The officials acted after concluding that climate change threatens insurers in two ways. It increases the risk of extreme weather events such as floods and wildfires, which would boost claims. And it is prompting governments to cap industrial carbon emissions that contribute to global warming — a move threatens the profits of companies such as coal-fired utilities in which insurers commonly invest.

But as to climate change boosting claims, a Science and Public Policy Institute report concludes,

Despite the lack of any trends in hurricane landfalls along the U.S. and Florida coasts, or damage to U.S. coastlines when population demographics are taken into account, the impact from a single storm can be enormous. The massive population and infrastructure build-up of the US coastline has vastly raised the potential damage that a storm can inflict. It is stunningly dishonest and irresponsibly dangerous to insinuate, let alone assert, that CO2 mitigation policies could cage the destructiveness of nature, particularly in hurricane-prone Florida.

As to insurance industry investments in the coal industry being threatened by climate regulation, why would the insurance industry want to fan the flames of such financially harmful regulation in the first place by falling for climate alarmism?

Sicilian Mafia goes green

The Financial Times reported this morning that,

Sicily, with its entrenched Mafia and a deep sense of fatalism among its people, might seem a strange choice for a grand project to save the world from environmental ruin…
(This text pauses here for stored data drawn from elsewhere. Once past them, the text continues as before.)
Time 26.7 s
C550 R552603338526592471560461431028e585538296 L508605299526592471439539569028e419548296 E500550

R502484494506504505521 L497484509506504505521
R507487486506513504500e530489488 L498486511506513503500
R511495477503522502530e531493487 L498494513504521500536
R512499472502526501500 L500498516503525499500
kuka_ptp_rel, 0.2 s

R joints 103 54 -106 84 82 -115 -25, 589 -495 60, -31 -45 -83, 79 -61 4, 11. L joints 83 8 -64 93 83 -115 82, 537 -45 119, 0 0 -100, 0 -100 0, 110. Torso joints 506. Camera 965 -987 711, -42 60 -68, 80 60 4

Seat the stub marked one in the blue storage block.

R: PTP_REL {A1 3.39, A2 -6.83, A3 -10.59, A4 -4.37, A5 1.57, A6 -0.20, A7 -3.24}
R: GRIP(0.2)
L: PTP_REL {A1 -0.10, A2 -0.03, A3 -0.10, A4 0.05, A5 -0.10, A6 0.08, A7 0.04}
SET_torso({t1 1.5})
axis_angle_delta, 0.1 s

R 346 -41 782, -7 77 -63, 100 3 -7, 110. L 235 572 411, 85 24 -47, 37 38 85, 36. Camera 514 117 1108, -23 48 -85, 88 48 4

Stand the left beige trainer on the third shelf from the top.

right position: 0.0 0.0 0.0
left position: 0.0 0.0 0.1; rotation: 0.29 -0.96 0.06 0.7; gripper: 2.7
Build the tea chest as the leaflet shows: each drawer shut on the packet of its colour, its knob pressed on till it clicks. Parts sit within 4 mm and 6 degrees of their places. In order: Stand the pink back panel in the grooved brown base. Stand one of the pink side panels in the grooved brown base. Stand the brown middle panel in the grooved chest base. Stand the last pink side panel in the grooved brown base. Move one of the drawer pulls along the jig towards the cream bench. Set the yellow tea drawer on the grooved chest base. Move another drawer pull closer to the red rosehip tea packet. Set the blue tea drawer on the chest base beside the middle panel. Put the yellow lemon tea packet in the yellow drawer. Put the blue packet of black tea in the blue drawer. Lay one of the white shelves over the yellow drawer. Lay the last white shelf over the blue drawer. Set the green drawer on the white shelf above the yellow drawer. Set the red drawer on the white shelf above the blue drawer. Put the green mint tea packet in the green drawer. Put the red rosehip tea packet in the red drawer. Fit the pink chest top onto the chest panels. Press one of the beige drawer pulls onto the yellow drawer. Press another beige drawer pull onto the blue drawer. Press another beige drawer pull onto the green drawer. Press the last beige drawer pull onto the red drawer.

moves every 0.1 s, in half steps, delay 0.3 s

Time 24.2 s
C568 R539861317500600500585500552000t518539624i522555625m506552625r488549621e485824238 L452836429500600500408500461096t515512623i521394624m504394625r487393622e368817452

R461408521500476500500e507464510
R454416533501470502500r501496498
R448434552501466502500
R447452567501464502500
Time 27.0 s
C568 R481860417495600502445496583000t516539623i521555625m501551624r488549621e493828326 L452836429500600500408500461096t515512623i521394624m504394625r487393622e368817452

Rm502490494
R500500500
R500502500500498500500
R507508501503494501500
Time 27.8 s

While Sicily ponders alternative energy projects,

… ask almost any Sicilian about the project and they answer: “Never, never . . . words, words”. With a shrug of the shoulders, they add: “The Mafia.”

Indeed, keen to diversify, the Mafia is going green. Police recently arrested eight entrepreneurs and local officials suspected of conspiring to fix public funding for a wind farm.

Mr Lombardo conceded that a “green” Mafia was a “danger we are confronting”.

Green energy — the Mafia knows a good racket when it sees one. Look for Sicily’s conventional energy producers to sleep with the fishes.